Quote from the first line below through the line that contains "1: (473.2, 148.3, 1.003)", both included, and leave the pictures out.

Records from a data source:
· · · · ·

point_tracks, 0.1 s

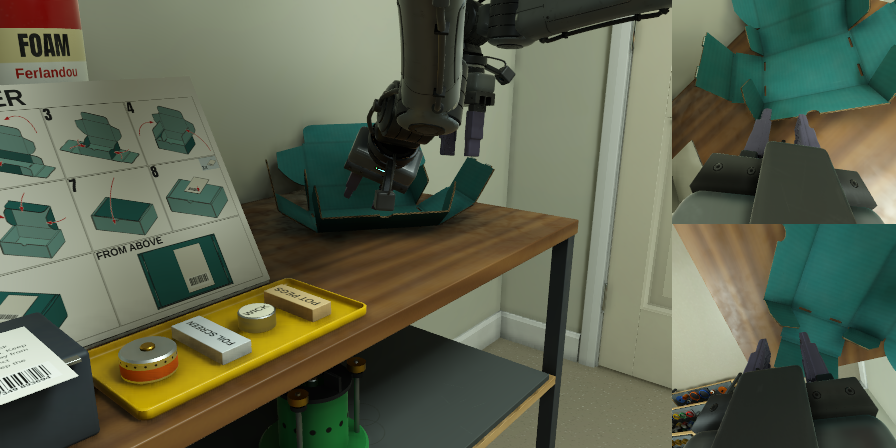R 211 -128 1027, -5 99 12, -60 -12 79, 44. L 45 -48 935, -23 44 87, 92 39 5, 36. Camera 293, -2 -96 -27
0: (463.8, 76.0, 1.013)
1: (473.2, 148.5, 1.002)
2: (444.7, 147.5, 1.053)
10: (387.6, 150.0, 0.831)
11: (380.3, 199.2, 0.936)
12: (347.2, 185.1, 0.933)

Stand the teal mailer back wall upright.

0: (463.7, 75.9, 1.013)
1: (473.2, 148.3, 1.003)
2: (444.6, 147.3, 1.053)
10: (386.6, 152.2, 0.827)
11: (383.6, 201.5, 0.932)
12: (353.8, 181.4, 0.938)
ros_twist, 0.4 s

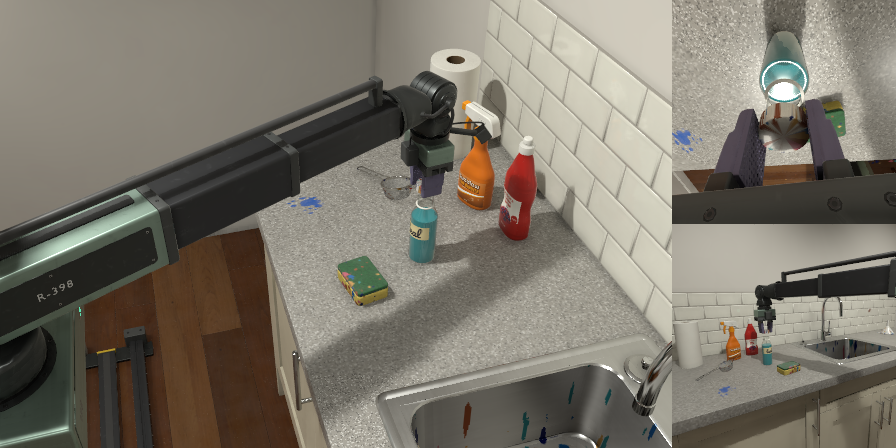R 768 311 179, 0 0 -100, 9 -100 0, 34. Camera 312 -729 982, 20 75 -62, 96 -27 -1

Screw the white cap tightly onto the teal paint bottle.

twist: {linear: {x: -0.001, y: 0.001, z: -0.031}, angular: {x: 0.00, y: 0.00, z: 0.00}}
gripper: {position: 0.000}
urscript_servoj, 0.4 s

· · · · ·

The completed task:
point_tracks, 0.1 s

R 211 -128 1027, -5 99 12, -60 -12 79, 44. L 45 -48 935, -23 44 87, 92 39 5, 36. Camera 293, -2 -96 -27
0: (463.8, 76.0, 1.013)
1: (473.2, 148.5, 1.002)
2: (444.7, 147.5, 1.053)
10: (387.6, 150.0, 0.831)
11: (380.3, 199.2, 0.936)
12: (347.2, 185.1, 0.933)

Stand the teal mailer back wall upright.

0: (463.7, 75.9, 1.013)
1: (473.2, 148.3, 1.003)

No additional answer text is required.